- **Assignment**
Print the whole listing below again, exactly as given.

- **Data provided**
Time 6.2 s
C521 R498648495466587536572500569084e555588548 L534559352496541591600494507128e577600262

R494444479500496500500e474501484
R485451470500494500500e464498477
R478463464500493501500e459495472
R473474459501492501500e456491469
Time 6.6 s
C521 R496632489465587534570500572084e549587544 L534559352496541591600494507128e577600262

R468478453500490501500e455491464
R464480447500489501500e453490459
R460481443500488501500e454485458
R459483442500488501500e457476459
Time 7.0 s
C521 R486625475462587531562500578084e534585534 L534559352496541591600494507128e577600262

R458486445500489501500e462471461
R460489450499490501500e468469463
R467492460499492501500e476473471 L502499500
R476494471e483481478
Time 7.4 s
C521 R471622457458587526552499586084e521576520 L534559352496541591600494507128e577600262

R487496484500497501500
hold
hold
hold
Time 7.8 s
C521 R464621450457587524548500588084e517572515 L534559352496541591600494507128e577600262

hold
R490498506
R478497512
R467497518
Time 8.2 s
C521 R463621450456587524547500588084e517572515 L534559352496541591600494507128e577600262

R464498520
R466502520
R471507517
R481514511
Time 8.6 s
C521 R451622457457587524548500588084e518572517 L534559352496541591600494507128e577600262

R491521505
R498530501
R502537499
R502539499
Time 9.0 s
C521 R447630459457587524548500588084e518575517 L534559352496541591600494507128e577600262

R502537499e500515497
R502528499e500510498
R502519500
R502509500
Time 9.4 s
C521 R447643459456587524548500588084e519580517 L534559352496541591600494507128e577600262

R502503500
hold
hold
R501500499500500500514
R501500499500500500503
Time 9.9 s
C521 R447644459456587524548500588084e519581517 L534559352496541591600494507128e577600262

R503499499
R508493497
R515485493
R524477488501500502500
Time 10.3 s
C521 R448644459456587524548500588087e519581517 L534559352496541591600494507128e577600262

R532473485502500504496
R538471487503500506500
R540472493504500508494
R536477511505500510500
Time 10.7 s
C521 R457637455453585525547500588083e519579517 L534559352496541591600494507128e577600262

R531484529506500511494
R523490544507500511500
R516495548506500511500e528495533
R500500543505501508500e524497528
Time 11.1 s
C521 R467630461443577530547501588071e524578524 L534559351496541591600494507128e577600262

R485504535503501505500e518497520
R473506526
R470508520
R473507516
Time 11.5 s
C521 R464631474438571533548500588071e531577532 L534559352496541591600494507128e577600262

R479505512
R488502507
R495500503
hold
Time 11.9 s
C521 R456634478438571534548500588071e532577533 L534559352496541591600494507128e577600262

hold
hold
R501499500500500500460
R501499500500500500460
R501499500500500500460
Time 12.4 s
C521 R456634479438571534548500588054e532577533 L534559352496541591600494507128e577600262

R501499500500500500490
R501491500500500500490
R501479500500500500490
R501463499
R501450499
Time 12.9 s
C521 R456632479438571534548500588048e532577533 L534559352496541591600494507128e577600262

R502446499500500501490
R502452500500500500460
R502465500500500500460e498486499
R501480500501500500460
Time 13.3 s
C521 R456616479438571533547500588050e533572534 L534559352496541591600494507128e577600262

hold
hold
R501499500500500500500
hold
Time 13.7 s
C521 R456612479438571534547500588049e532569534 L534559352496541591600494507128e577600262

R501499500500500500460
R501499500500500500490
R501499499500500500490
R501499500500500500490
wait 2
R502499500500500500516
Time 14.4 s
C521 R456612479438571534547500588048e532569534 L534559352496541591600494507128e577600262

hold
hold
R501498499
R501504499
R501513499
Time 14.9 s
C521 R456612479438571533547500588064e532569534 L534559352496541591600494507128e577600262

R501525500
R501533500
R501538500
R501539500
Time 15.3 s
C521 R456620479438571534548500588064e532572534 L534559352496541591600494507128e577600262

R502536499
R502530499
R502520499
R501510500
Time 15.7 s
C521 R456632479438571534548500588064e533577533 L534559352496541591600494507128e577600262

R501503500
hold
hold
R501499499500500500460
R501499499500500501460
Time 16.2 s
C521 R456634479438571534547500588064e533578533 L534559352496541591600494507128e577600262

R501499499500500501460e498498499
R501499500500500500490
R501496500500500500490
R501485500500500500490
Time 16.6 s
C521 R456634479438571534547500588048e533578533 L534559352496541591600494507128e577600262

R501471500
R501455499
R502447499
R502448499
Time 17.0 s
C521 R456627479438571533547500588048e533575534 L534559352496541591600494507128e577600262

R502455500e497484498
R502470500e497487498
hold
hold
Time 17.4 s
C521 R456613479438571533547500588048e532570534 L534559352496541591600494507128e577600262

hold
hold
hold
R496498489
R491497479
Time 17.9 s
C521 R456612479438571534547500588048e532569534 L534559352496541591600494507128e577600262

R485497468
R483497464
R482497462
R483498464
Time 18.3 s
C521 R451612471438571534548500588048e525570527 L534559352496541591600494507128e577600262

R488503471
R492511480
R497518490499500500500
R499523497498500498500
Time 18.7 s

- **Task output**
Time 6.2 s
C521 R498648495466587536572500569084e555588548 L534559352496541591600494507128e577600262

R494444479500496500500e474501484
R485451470500494500500e464498477
R478463464500493501500e459495472
R473474459501492501500e456491469
Time 6.6 s
C521 R496632489465587534570500572084e549587544 L534559352496541591600494507128e577600262

R468478453500490501500e455491464
R464480447500489501500e453490459
R460481443500488501500e454485458
R459483442500488501500e457476459
Time 7.0 s
C521 R486625475462587531562500578084e534585534 L534559352496541591600494507128e577600262

R458486445500489501500e462471461
R460489450499490501500e468469463
R467492460499492501500e476473471 L502499500
R476494471e483481478
Time 7.4 s
C521 R471622457458587526552499586084e521576520 L534559352496541591600494507128e577600262

R487496484500497501500
hold
hold
hold
Time 7.8 s
C521 R464621450457587524548500588084e517572515 L534559352496541591600494507128e577600262

hold
R490498506
R478497512
R467497518
Time 8.2 s
C521 R463621450456587524547500588084e517572515 L534559352496541591600494507128e577600262

R464498520
R466502520
R471507517
R481514511
Time 8.6 s
C521 R451622457457587524548500588084e518572517 L534559352496541591600494507128e577600262

R491521505
R498530501
R502537499
R502539499
Time 9.0 s
C521 R447630459457587524548500588084e518575517 L534559352496541591600494507128e577600262

R502537499e500515497
R502528499e500510498
R502519500
R502509500
Time 9.4 s
C521 R447643459456587524548500588084e519580517 L534559352496541591600494507128e577600262

R502503500
hold
hold
R501500499500500500514
R501500499500500500503
Time 9.9 s
C521 R447644459456587524548500588084e519581517 L534559352496541591600494507128e577600262

R503499499
R508493497
R515485493
R524477488501500502500
Time 10.3 s
C521 R448644459456587524548500588087e519581517 L534559352496541591600494507128e577600262

R532473485502500504496
R538471487503500506500
R540472493504500508494
R536477511505500510500
Time 10.7 s
C521 R457637455453585525547500588083e519579517 L534559352496541591600494507128e577600262

R531484529506500511494
R523490544507500511500
R516495548506500511500e528495533
R500500543505501508500e524497528
Time 11.1 s
C521 R467630461443577530547501588071e524578524 L534559351496541591600494507128e577600262

R485504535503501505500e518497520
R473506526
R470508520
R473507516
Time 11.5 s
C521 R464631474438571533548500588071e531577532 L534559352496541591600494507128e577600262

R479505512
R488502507
R495500503
hold
Time 11.9 s
C521 R456634478438571534548500588071e532577533 L534559352496541591600494507128e577600262

hold
hold
R501499500500500500460
R501499500500500500460
R501499500500500500460
Time 12.4 s
C521 R456634479438571534548500588054e532577533 L534559352496541591600494507128e577600262

R501499500500500500490
R501491500500500500490
R501479500500500500490
R501463499
R501450499
Time 12.9 s
C521 R456632479438571534548500588048e532577533 L534559352496541591600494507128e577600262

R502446499500500501490
R502452500500500500460
R502465500500500500460e498486499
R501480500501500500460
Time 13.3 s
C521 R456616479438571533547500588050e533572534 L534559352496541591600494507128e577600262

hold
hold
R501499500500500500500
hold
Time 13.7 s
C521 R456612479438571534547500588049e532569534 L534559352496541591600494507128e577600262

R501499500500500500460
R501499500500500500490
R501499499500500500490
R501499500500500500490
wait 2
R502499500500500500516
Time 14.4 s
C521 R456612479438571534547500588048e532569534 L534559352496541591600494507128e577600262

hold
hold
R501498499
R501504499
R501513499
Time 14.9 s
C521 R456612479438571533547500588064e532569534 L534559352496541591600494507128e577600262

R501525500
R501533500
R501538500
R501539500
Time 15.3 s
C521 R456620479438571534548500588064e532572534 L534559352496541591600494507128e577600262

R502536499
R502530499
R502520499
R501510500
Time 15.7 s
C521 R456632479438571534548500588064e533577533 L534559352496541591600494507128e577600262

R501503500
hold
hold
R501499499500500500460
R501499499500500501460
Time 16.2 s
C521 R456634479438571534547500588064e533578533 L534559352496541591600494507128e577600262

R501499499500500501460e498498499
R501499500500500500490
R501496500500500500490
R501485500500500500490
Time 16.6 s
C521 R456634479438571534547500588048e533578533 L534559352496541591600494507128e577600262

R501471500
R501455499
R502447499
R502448499
Time 17.0 s
C521 R456627479438571533547500588048e533575534 L534559352496541591600494507128e577600262

R502455500e497484498
R502470500e497487498
hold
hold
Time 17.4 s
C521 R456613479438571533547500588048e532570534 L534559352496541591600494507128e577600262

hold
hold
hold
R496498489
R491497479
Time 17.9 s
C521 R456612479438571534547500588048e532569534 L534559352496541591600494507128e577600262

R485497468
R483497464
R482497462
R483498464
Time 18.3 s
C521 R451612471438571534548500588048e525570527 L534559352496541591600494507128e577600262

R488503471
R492511480
R497518490499500500500
R499523497498500498500
Time 18.7 s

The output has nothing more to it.